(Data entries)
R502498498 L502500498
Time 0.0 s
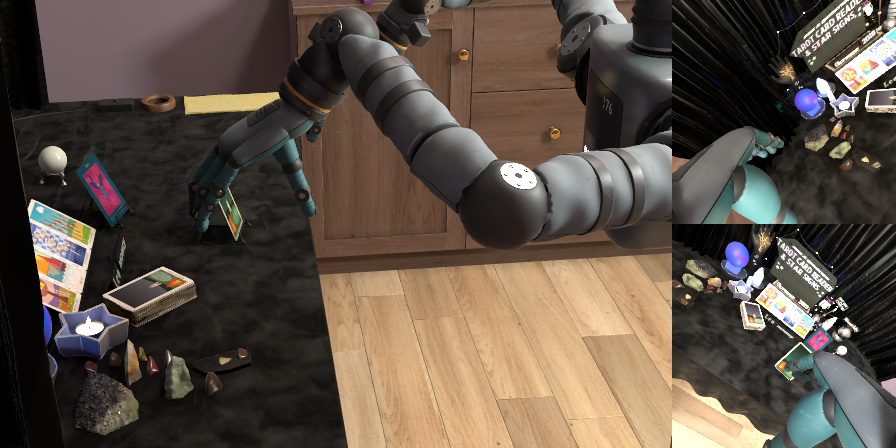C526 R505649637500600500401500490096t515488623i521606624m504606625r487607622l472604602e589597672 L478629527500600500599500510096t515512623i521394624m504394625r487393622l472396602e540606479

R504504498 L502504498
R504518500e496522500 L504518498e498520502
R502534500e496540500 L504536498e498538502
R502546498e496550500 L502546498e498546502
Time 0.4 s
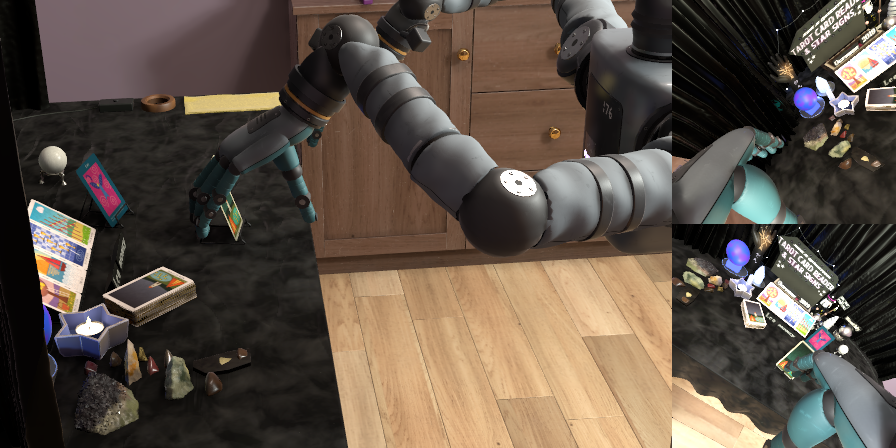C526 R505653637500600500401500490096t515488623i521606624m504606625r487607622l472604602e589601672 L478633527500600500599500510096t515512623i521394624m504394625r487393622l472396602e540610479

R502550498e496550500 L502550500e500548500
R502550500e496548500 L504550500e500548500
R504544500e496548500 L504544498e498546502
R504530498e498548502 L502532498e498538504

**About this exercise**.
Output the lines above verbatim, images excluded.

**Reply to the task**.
R502498498 L502500498
Time 0.0 s
C526 R505649637500600500401500490096t515488623i521606624m504606625r487607622l472604602e589597672 L478629527500600500599500510096t515512623i521394624m504394625r487393622l472396602e540606479

R504504498 L502504498
R504518500e496522500 L504518498e498520502
R502534500e496540500 L504536498e498538502
R502546498e496550500 L502546498e498546502
Time 0.4 s
C526 R505653637500600500401500490096t515488623i521606624m504606625r487607622l472604602e589601672 L478633527500600500599500510096t515512623i521394624m504394625r487393622l472396602e540610479

R502550498e496550500 L502550500e500548500
R502550500e496548500 L504550500e500548500
R504544500e496548500 L504544498e498546502
R504530498e498548502 L502532498e498538504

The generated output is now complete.